Wispy clouds are stretched against a sky of deepening blue after days – weeks – of rain. The evening is just about perfect. (The cigar smoke is a minor dampener.) I am remembering that two years ago on this day I watched fireworks while perched on a curb in suburban Detroit, oohing and aahing as the starbursts rose above a golf course. It was three days before my best friend got married. Three years before that, I saw the bursts of flaming color in the distance, from a camp nestled in the Four Corners area of Colorado, where the night chilled to the upper 30s and I could see my breath. In July!

Growing up, I watched a much more modest display from a parking lot laid down over a former farm field once owned by Harry Truman. My father never liked fireworks – the crackles and blasts were reminders of a war he was lucky enough to return from. This year, I am celebrating a moment of peace amid the economic turmoil that is 2009.

Broad appeal

I just finished reading Broad Street by Christine Weiser. It left me nostalgic for Philadelphia – the endless rowhouses, the funky shops, the great restaurants. Not that I don’t still visit, but I moved away in 1994, the same fateful year that wraps up Weiser’s novel, the year of birth and death; the year my son was born and the year Kurt Cobain killed himself.

Weiser sets her novel in that time period of the early 1990s, when grunge and grrrl bands ruled. I loved her insider’s look at indie rock, where talent is honed on the whetstone of weekly band practice and occasional bar gig. The insular world of local rock bands is no different from corporate business or Washington: Hard work can pay off, but it’s who you know that gives you a boost up the ladder to power or fame. Weiser’s Kit Greene keeps pushing toward her goal, despite bad boyfriends, disloyal drummers, and way too many hangovers.
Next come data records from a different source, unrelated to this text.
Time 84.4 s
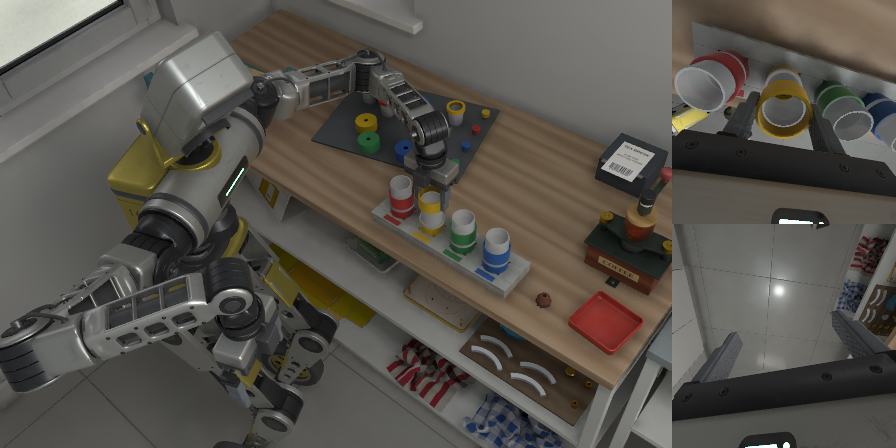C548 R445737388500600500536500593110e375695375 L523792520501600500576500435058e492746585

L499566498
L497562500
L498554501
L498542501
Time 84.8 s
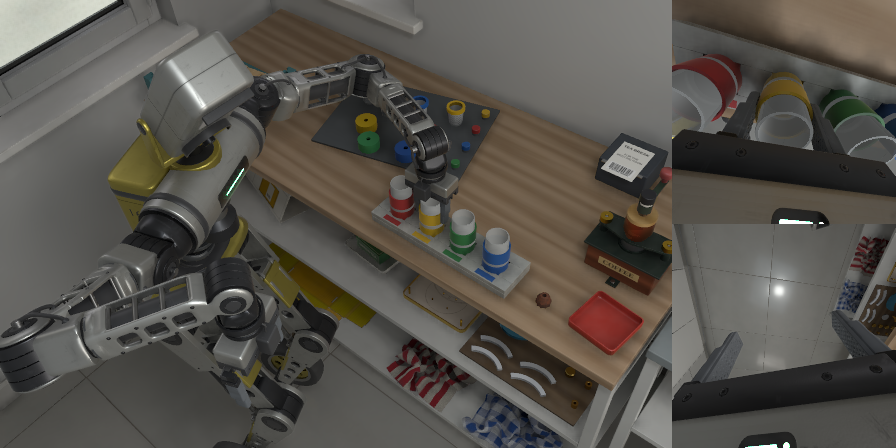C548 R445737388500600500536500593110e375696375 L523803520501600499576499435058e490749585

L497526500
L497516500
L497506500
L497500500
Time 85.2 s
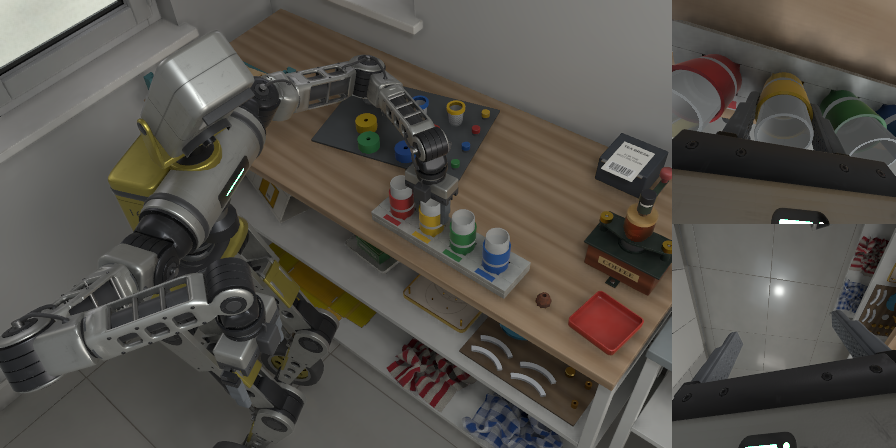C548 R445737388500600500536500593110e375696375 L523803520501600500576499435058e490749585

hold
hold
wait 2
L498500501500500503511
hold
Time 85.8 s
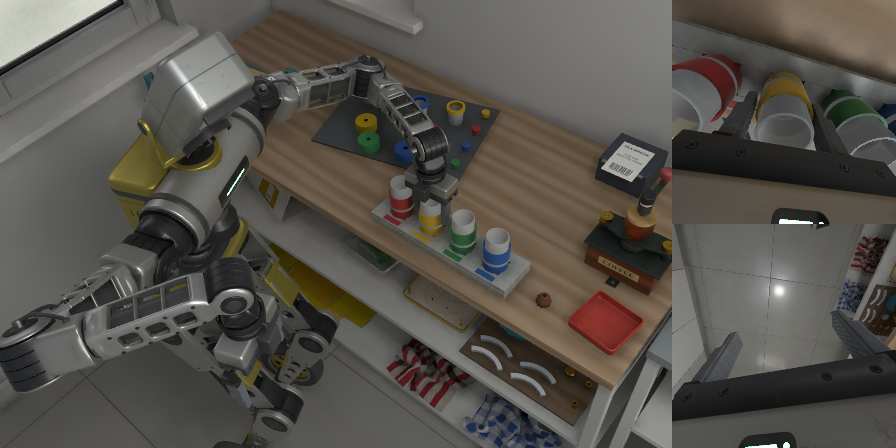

I appreciated that Weiser used Cobain’s death as a pivotal moment in her story. His passion spoke to me as few other musicians’ have. He could inspire as much by his wall of sound as the intense beauty of his ballads. I reveled in the word play of his lyrics. He taught me that ugly can be much more profound than pretty and that shocking is sometimes the best way to get a point across.

It’s been 15 years since Cobain died. The world has changed, and so has my life; my son will be a sophomore in high school and, although I still hold the pipe dream of starting a band – how about an all-girl Nirvana tribune band called Contagious? – it’s probably not going to happen.

Weiser still plays in a band in Philadelphia, but she has moved on, as well, to co-publish the literary journal Philadelphia Stories.